È un viaggio che, fin dall’inizio, assume connotati inusuali. Raggiunto il porto di Brindisi, i cinque ragazzi si scontrano con la mentalità del luogo, le difficoltà ambientali, personaggi misteriosi oltre a vivere strani fenomeni al limite del paranormale.
Allontanarsi da una situazione poco chiara li spinge a raggiungere la meta accettando, nonostante la pericolosità, soluzioni alternative. Una tempesta marina tuttavia li scaraventa dapprima nel fondo marino, sospingendoli successivamente sulle coste di un’isola a loro sconosciuta.
Per ognuno di loro è l’inizio di un’esperienza senza eguali che li unirà in un finale di grande impatto emotivo.
A Markus, Inge, Max, Stefan e Martha è dato invece, l’ingrato compito, una volta dato il nome al suolo sconosciuto, di prendere coscienza della realtà che li circonda e non è sempre la più gratificante.
È così che la San Guedoro ci presenta la sua isola, terra di grandi tradizioni da cui prende comunque le distanze per le innegabili carenze ambientali e strutturali, l’incapacità di custodire e difenderne le tradizioni artistiche, la tendenza alla sopraffazione e alla violenza. Verità ineluttabili di cui prendere atto ma da cui, comunque, partire per ricostruire una mentalità diversa, probabilmente migliore.
Gli avventurosi Simplicissimi è un romanzo molto interessante, di denuncia e speranza al contempo tanto da assumere, a mio avviso, l’aspetto di un vero e proprio saggio. Nulla è lasciato al caso, dalla profezia del vecchio Empedocle alle dure parole del botanico, lo strano incontro con il Garibaldino, la scoperta di una nobiltà ritrovata capace di ridare nuova linfa vitale .

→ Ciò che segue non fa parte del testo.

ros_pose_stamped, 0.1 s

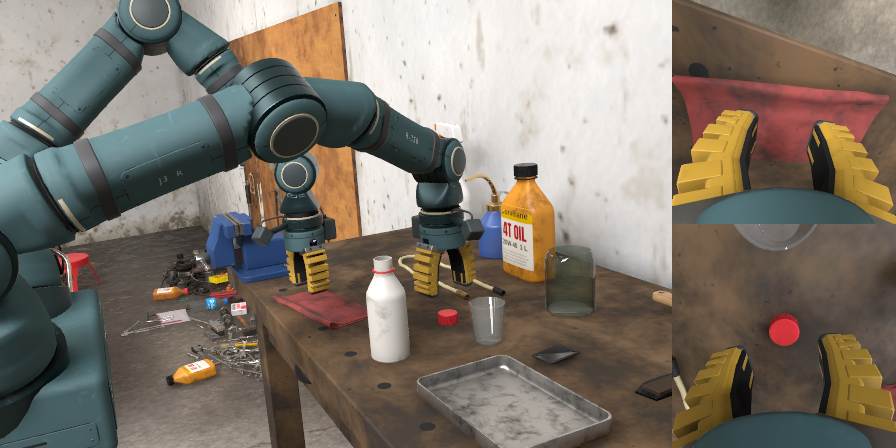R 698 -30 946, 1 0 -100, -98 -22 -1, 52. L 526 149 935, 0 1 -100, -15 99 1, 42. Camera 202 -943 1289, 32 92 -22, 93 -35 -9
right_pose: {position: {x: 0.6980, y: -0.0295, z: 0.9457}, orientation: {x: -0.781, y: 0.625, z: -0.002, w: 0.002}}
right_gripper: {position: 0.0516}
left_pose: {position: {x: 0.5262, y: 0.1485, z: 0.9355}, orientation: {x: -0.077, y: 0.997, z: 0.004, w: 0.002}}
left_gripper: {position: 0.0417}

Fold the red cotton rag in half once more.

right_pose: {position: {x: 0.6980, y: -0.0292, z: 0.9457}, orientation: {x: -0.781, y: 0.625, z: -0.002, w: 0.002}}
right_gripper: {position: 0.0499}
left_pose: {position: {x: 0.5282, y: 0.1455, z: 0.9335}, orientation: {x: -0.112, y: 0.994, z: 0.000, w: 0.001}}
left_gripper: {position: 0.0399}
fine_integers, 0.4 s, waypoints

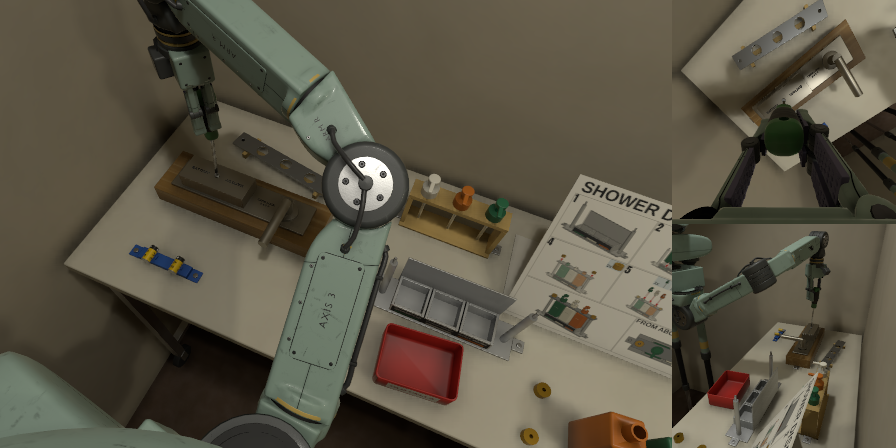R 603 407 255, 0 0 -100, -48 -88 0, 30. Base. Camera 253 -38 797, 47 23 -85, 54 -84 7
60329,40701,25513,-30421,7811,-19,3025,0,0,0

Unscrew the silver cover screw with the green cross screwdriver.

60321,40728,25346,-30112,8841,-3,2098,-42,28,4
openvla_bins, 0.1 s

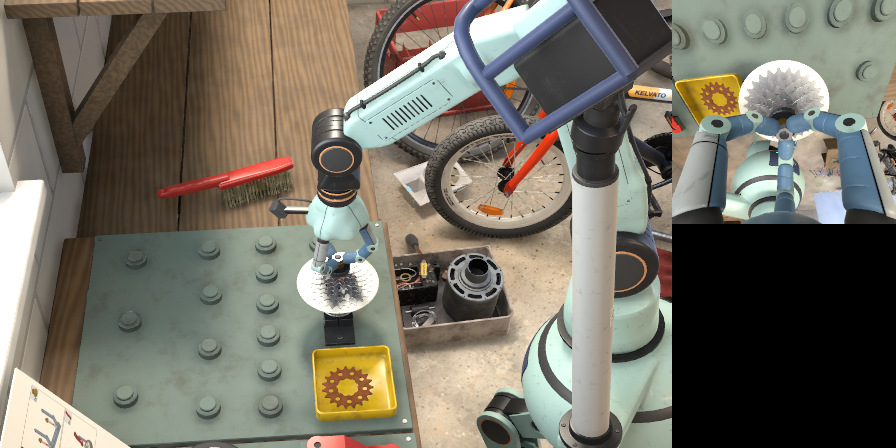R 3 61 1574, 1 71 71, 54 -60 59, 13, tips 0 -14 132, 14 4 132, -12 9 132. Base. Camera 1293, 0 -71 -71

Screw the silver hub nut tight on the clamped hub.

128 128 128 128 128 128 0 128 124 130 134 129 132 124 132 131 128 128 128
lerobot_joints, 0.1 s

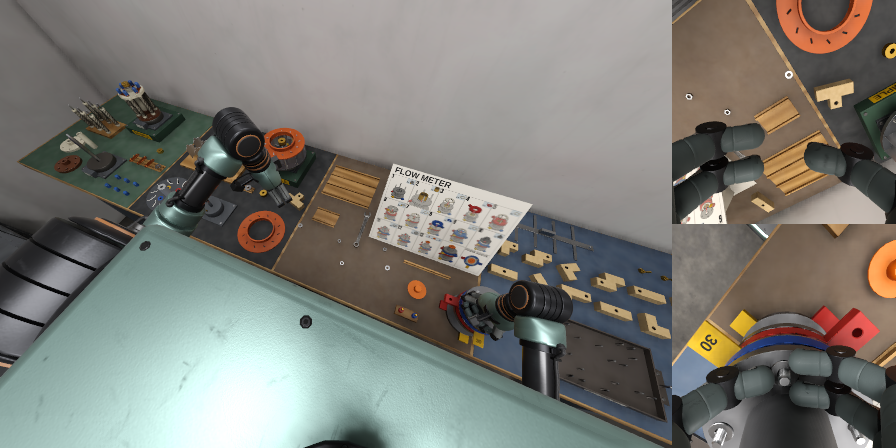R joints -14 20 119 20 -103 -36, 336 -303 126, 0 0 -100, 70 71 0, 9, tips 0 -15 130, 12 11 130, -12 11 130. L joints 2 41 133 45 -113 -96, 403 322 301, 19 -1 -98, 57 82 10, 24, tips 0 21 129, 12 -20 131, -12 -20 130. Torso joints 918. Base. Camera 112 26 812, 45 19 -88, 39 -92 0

È indubbio che in ognuno dei personaggi ci sia molto della San Guedoro, basta saperli ascoltare, tradurre le intenzioni, inevitabile per un lettore attento, soffermarsi sulle riflessioni finali a cui l’autrice si lascia andare quasi a prevenire qualsiasi equivoco nell’interpretazione.
Le intenzioni invece sono chiare così come il desiderio che del viaggio rimanga il ricordo di una Infinita Bellezza che solo l’Arte può regalare.
“Quello che essi volevano era molto di più che semplicemente ritirarsi nella quiete e riparatezza della campagna per potervisi dedicare convenientemente all’Arte. Essi volevano fondare un paese nuovo, una società nuova, un mondo nuovo. E la spada per edificarli sarebbe stata, nel loro pugno, l’Arte stessa!”
A Lodovica San Guedoro il plauso, pur nella complessità di un linguaggio descrittivo a tratti ripetitivo, di aver realizzato un romanzo come sempre raffinato ed elegante, ricco di contenuti e spunti di riflessione.
In verità alla fine della lettura, mi sono chiesta se Gli avventurosi Simplicissimi magari allertati nel sonno da un oracolo previdente, avrebbero poi scelto di intraprendere un viaggio così avventuroso. Voglio pensare di si, qualunque viaggio intrapreso che sia per terre lontane o meno, lascia segni indelebili di mutamenti interiori, può non incontrare il gradimento iniziale per ovvie ragioni di identità culturali ma pur sempre capace di arricchire una memoria collettiva e personale che altrimenti rimarrebbe relegata in aridi schemi convenzionali.
Faccio mie le ultime parole del romanzo: CHI VIVRÀ VEDRÀ!